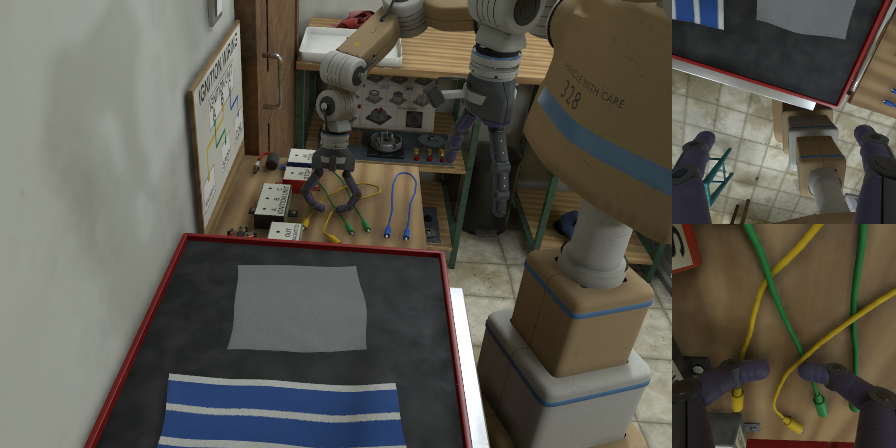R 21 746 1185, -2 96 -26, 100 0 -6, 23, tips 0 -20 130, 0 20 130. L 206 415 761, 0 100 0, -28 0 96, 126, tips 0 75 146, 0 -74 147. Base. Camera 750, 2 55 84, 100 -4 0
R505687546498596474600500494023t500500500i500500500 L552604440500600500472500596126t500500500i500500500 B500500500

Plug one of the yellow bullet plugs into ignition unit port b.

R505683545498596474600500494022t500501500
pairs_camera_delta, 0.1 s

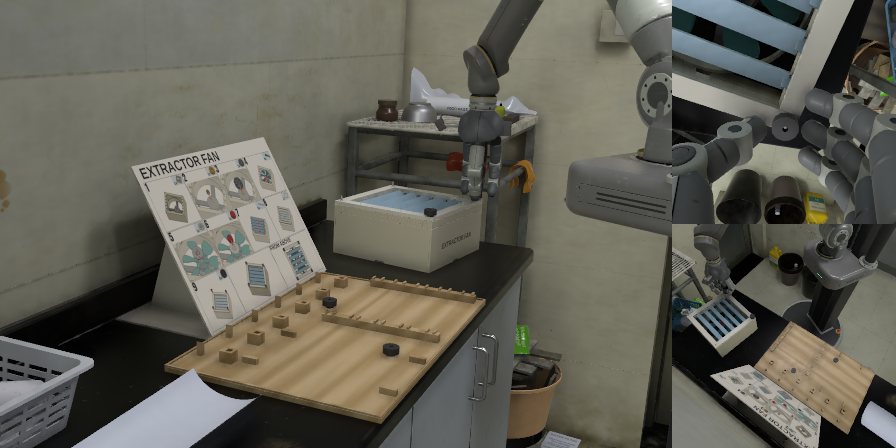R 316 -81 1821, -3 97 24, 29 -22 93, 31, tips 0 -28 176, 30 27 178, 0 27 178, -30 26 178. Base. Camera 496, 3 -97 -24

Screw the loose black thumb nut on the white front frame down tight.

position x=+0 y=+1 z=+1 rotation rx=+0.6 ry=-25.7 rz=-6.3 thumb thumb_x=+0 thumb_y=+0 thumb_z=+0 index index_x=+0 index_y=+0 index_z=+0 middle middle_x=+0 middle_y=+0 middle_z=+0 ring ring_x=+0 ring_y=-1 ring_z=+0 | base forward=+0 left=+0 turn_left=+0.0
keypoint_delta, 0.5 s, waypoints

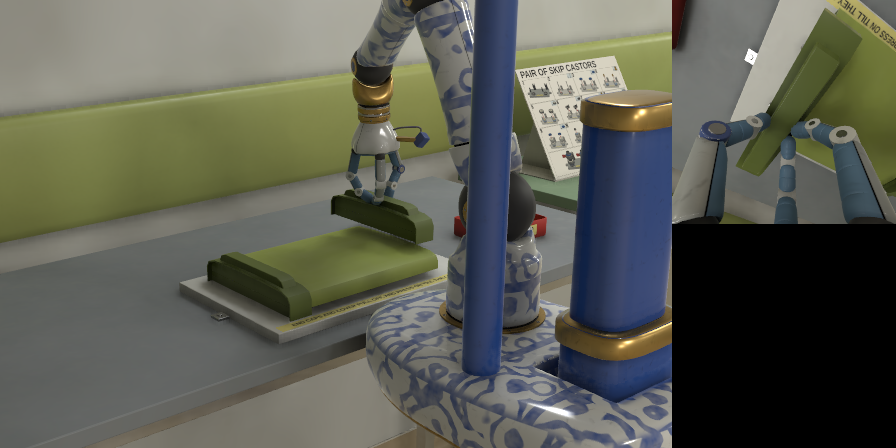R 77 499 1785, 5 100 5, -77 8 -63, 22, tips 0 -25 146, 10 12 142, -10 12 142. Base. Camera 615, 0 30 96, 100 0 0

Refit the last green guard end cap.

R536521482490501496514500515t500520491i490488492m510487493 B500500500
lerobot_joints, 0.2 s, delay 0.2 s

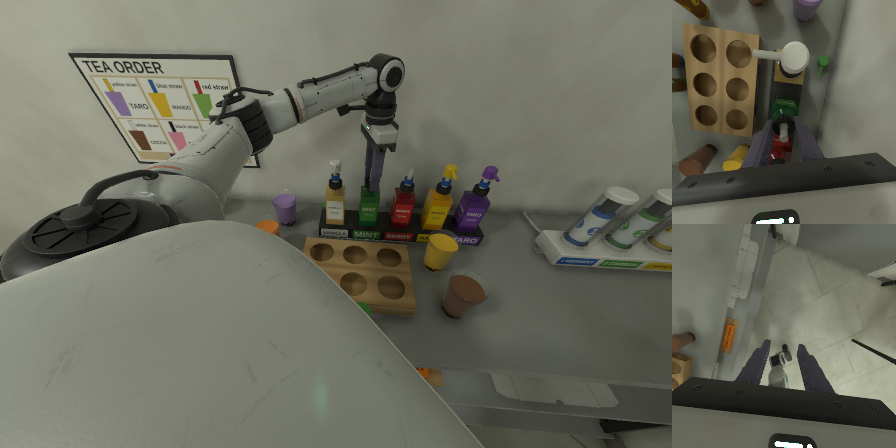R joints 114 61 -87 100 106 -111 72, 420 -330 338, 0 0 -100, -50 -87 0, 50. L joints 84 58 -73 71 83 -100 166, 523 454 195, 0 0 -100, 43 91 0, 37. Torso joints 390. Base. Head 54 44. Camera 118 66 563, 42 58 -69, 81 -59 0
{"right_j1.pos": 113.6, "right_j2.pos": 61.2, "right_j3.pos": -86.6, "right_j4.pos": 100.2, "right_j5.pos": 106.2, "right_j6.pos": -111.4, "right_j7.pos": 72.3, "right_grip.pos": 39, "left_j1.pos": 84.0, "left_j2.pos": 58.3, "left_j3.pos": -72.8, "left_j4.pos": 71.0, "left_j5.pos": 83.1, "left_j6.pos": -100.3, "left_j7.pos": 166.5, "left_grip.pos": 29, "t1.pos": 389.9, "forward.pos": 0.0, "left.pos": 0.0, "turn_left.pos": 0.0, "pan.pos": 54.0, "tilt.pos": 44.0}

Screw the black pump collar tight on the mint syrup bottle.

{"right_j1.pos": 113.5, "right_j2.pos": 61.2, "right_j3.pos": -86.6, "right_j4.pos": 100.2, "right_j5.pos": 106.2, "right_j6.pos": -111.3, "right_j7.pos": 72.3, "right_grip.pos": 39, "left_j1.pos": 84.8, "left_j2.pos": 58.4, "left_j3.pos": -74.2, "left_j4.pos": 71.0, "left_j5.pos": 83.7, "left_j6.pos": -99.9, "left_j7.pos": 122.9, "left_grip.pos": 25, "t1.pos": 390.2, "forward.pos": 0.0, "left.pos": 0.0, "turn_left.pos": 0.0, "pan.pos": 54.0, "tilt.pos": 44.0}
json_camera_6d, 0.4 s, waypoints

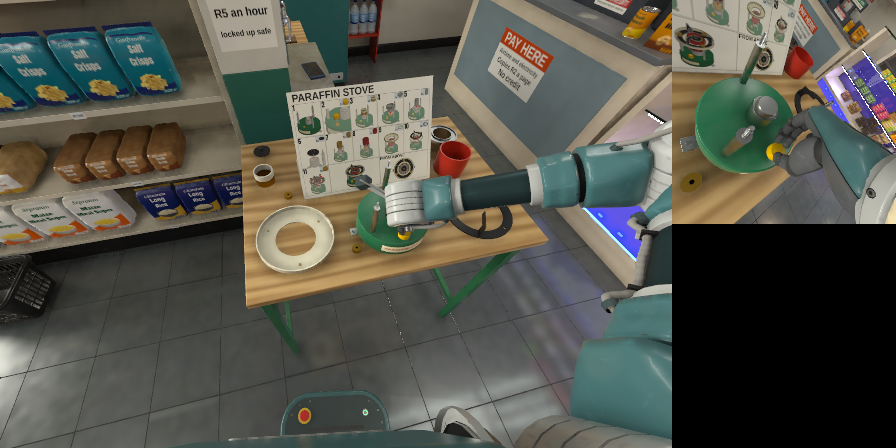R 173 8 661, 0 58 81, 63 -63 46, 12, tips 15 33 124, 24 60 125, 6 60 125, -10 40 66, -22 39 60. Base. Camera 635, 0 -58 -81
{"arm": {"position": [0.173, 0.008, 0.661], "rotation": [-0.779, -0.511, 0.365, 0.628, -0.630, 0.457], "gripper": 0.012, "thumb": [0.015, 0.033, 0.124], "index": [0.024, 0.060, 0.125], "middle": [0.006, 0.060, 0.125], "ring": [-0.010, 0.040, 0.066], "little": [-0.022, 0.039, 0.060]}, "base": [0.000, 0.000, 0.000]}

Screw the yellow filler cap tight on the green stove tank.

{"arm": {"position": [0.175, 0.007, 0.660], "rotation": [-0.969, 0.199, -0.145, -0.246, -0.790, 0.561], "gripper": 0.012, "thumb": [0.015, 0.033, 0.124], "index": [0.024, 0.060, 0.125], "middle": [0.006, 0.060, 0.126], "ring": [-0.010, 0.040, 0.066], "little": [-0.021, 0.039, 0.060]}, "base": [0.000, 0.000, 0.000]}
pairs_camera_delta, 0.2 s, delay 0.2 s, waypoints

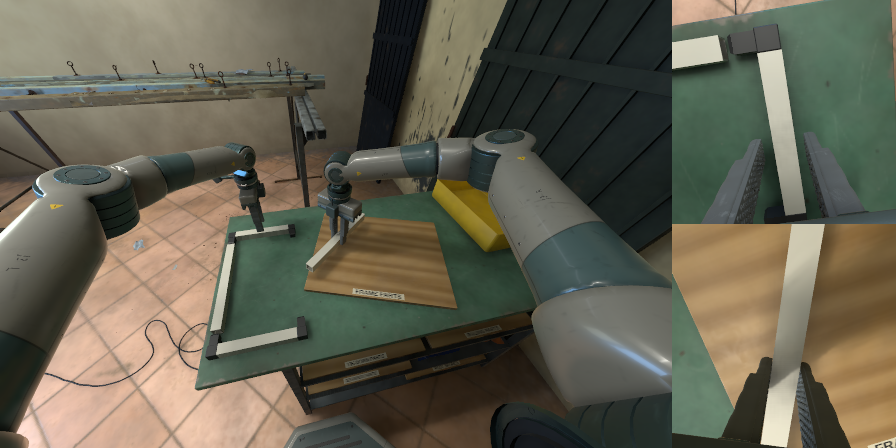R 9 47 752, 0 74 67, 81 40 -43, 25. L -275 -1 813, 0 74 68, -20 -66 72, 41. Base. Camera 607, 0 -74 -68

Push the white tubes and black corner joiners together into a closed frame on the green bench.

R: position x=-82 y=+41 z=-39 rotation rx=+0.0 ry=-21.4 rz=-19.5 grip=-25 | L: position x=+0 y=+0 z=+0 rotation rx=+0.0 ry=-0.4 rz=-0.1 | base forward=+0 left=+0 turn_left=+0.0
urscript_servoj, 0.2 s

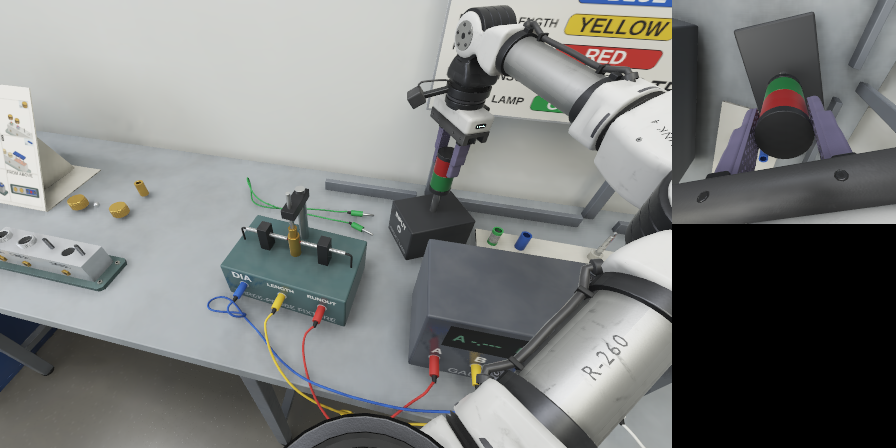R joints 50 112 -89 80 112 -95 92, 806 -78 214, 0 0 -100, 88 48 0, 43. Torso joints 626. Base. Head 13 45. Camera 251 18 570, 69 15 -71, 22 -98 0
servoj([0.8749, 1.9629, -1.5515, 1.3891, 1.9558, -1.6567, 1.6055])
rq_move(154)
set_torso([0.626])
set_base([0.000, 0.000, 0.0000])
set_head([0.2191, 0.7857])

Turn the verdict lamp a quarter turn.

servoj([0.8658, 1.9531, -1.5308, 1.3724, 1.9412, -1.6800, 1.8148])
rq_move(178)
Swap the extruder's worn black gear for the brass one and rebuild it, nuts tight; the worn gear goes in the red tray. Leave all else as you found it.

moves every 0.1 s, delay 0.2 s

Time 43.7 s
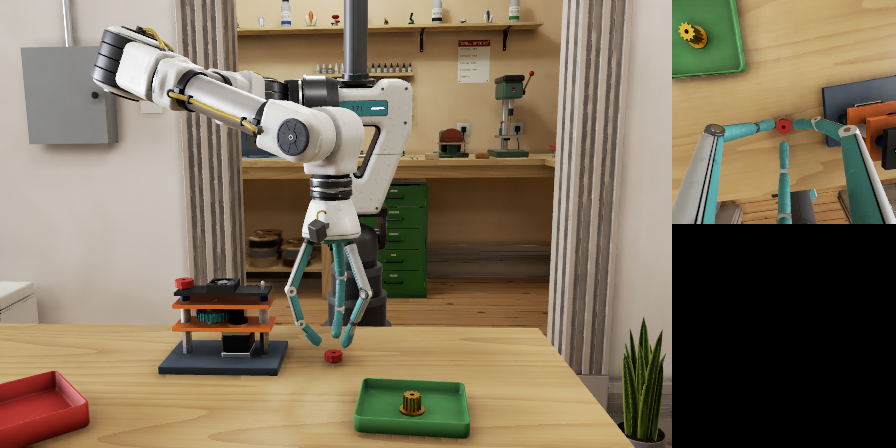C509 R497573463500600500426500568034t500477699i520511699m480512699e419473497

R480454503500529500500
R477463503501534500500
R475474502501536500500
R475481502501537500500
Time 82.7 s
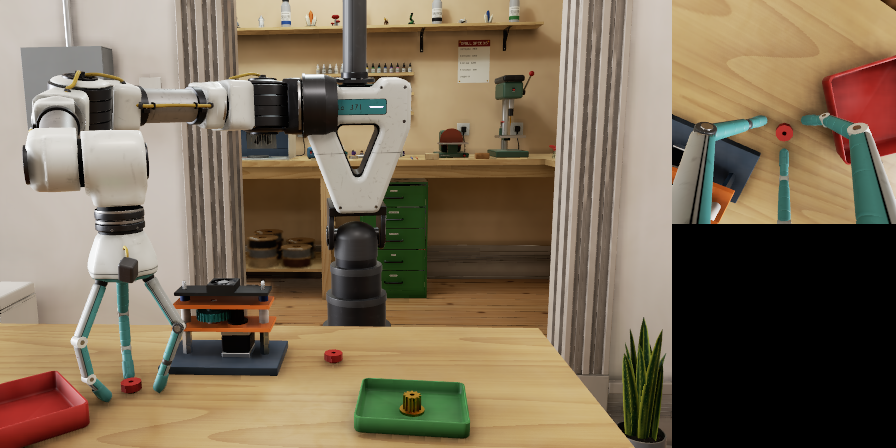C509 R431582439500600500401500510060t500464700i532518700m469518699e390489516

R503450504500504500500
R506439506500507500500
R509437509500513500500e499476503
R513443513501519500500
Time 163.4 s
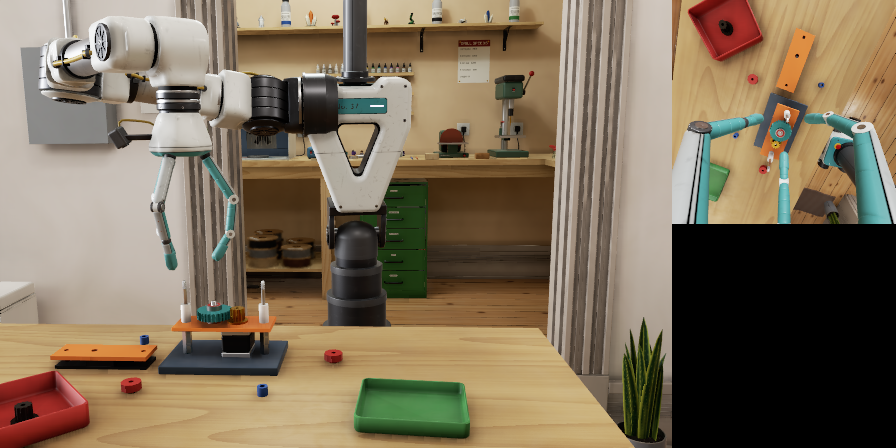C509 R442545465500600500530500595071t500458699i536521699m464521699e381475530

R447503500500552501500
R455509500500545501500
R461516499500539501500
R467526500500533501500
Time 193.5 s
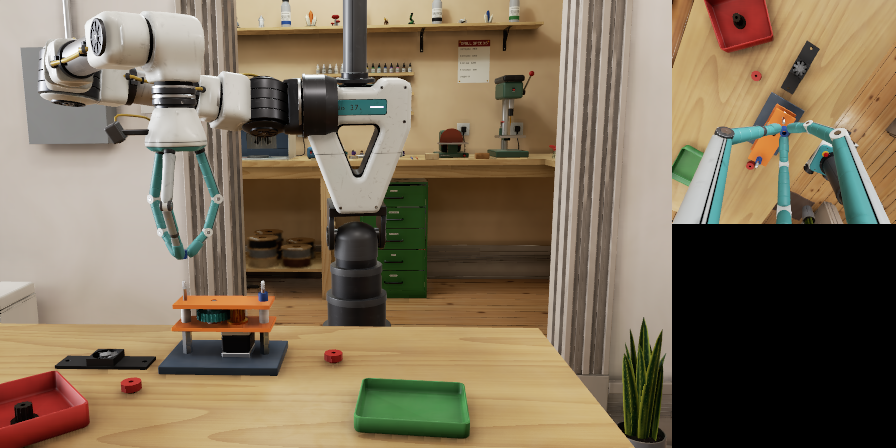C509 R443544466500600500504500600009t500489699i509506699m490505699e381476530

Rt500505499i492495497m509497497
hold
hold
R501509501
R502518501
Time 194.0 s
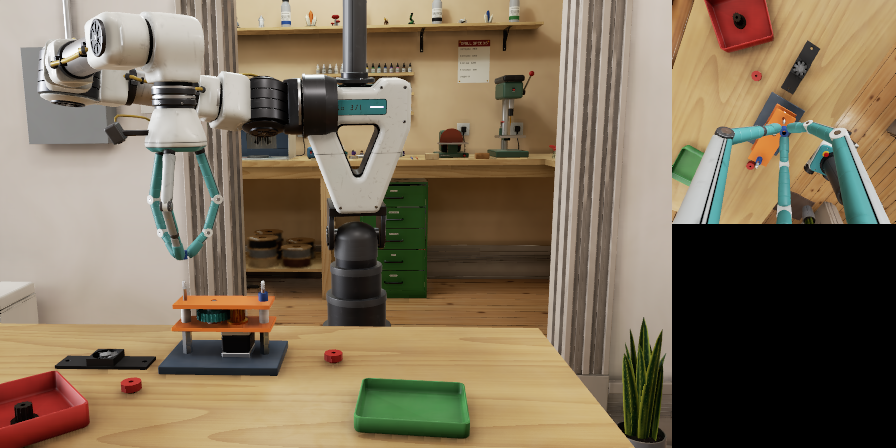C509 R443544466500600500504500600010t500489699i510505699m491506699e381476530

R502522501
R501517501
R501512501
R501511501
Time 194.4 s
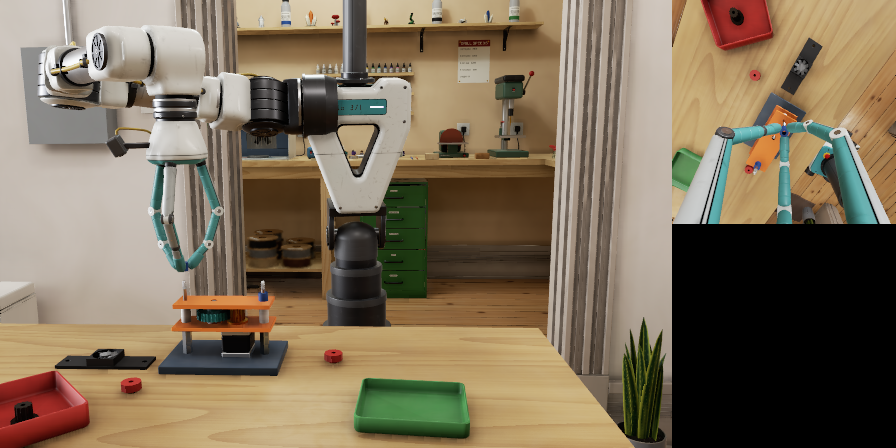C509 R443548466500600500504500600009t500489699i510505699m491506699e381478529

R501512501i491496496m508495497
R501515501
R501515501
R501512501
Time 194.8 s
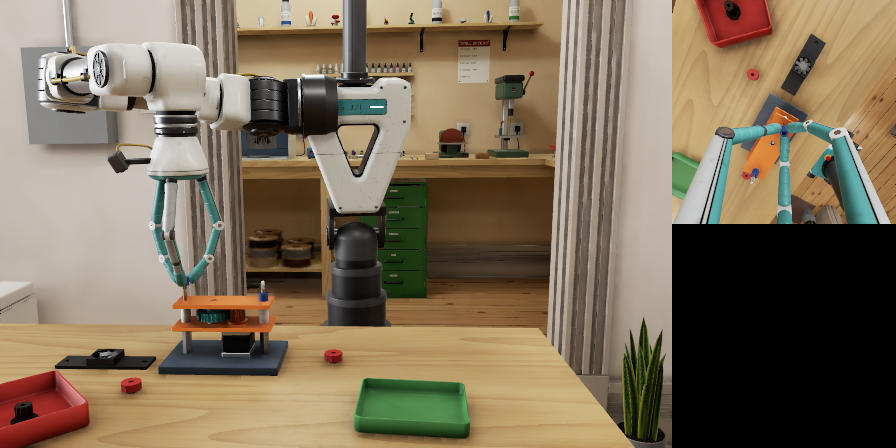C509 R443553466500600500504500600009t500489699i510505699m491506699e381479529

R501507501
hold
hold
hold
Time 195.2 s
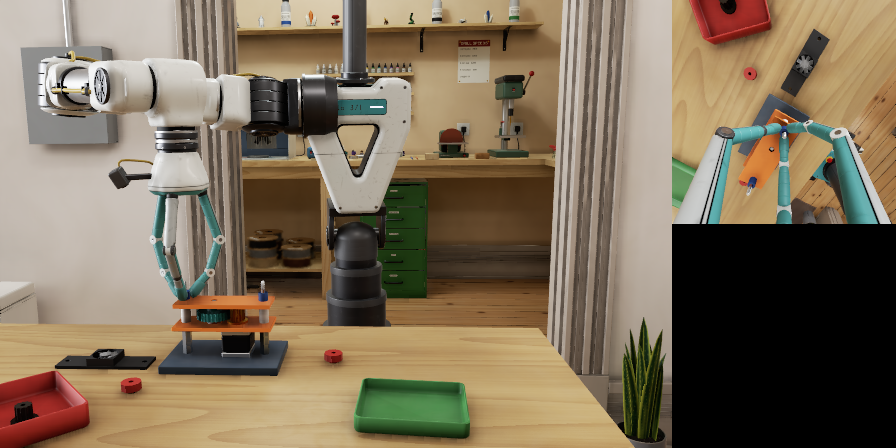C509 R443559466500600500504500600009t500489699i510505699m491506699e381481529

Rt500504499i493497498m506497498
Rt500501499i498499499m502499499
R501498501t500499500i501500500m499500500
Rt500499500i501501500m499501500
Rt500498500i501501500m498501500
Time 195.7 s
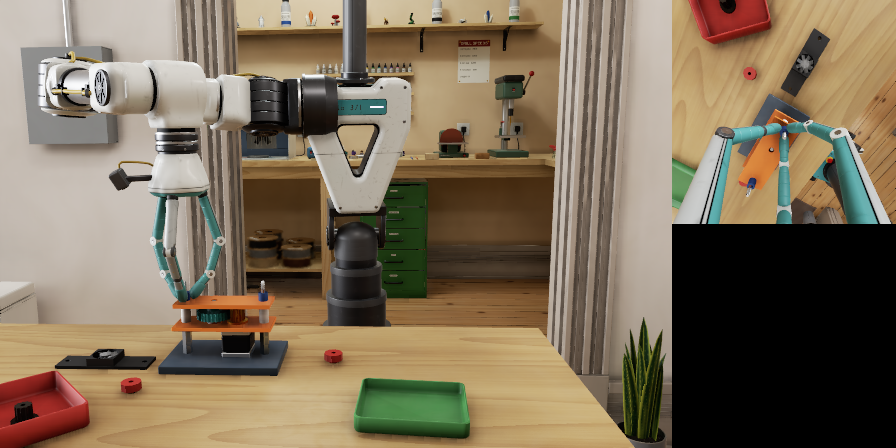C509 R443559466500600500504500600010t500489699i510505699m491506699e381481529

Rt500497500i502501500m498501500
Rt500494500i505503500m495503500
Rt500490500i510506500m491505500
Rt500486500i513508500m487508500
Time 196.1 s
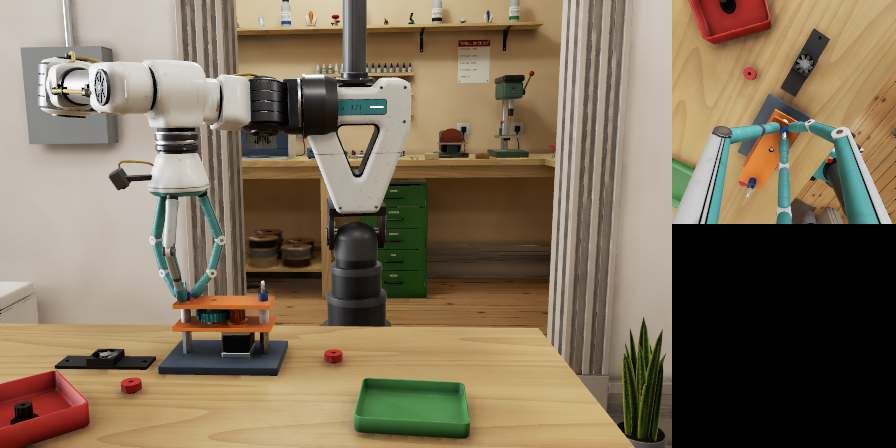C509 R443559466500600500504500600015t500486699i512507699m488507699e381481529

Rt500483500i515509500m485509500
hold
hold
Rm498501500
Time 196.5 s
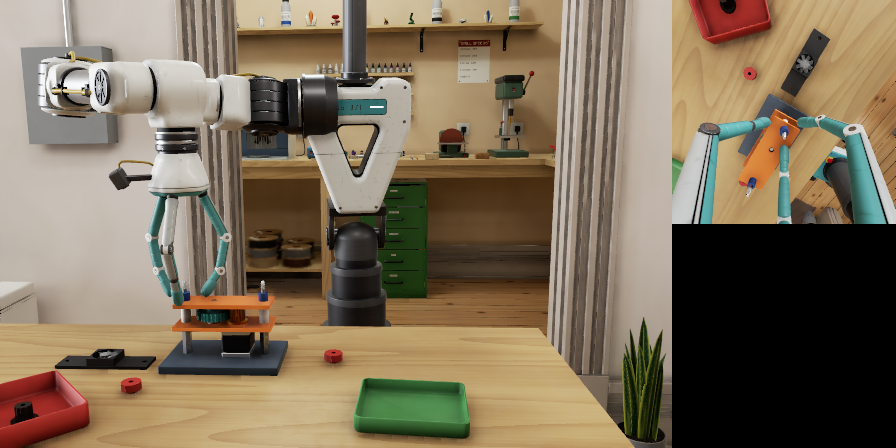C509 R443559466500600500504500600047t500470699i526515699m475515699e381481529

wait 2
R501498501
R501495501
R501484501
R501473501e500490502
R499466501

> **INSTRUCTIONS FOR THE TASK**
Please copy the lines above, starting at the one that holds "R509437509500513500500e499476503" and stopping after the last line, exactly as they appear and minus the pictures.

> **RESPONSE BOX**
R509437509500513500500e499476503
R513443513501519500500
Time 163.4 s
C509 R442545465500600500530500595071t500458699i536521699m464521699e381475530

R447503500500552501500
R455509500500545501500
R461516499500539501500
R467526500500533501500
Time 193.5 s
C509 R443544466500600500504500600009t500489699i509506699m490505699e381476530

Rt500505499i492495497m509497497
hold
hold
R501509501
R502518501
Time 194.0 s
C509 R443544466500600500504500600010t500489699i510505699m491506699e381476530

R502522501
R501517501
R501512501
R501511501
Time 194.4 s
C509 R443548466500600500504500600009t500489699i510505699m491506699e381478529

R501512501i491496496m508495497
R501515501
R501515501
R501512501
Time 194.8 s
C509 R443553466500600500504500600009t500489699i510505699m491506699e381479529

R501507501
hold
hold
hold
Time 195.2 s
C509 R443559466500600500504500600009t500489699i510505699m491506699e381481529

Rt500504499i493497498m506497498
Rt500501499i498499499m502499499
R501498501t500499500i501500500m499500500
Rt500499500i501501500m499501500
Rt500498500i501501500m498501500
Time 195.7 s
C509 R443559466500600500504500600010t500489699i510505699m491506699e381481529

Rt500497500i502501500m498501500
Rt500494500i505503500m495503500
Rt500490500i510506500m491505500
Rt500486500i513508500m487508500
Time 196.1 s
C509 R443559466500600500504500600015t500486699i512507699m488507699e381481529

Rt500483500i515509500m485509500
hold
hold
Rm498501500
Time 196.5 s
C509 R443559466500600500504500600047t500470699i526515699m475515699e381481529

wait 2
R501498501
R501495501
R501484501
R501473501e500490502
R499466501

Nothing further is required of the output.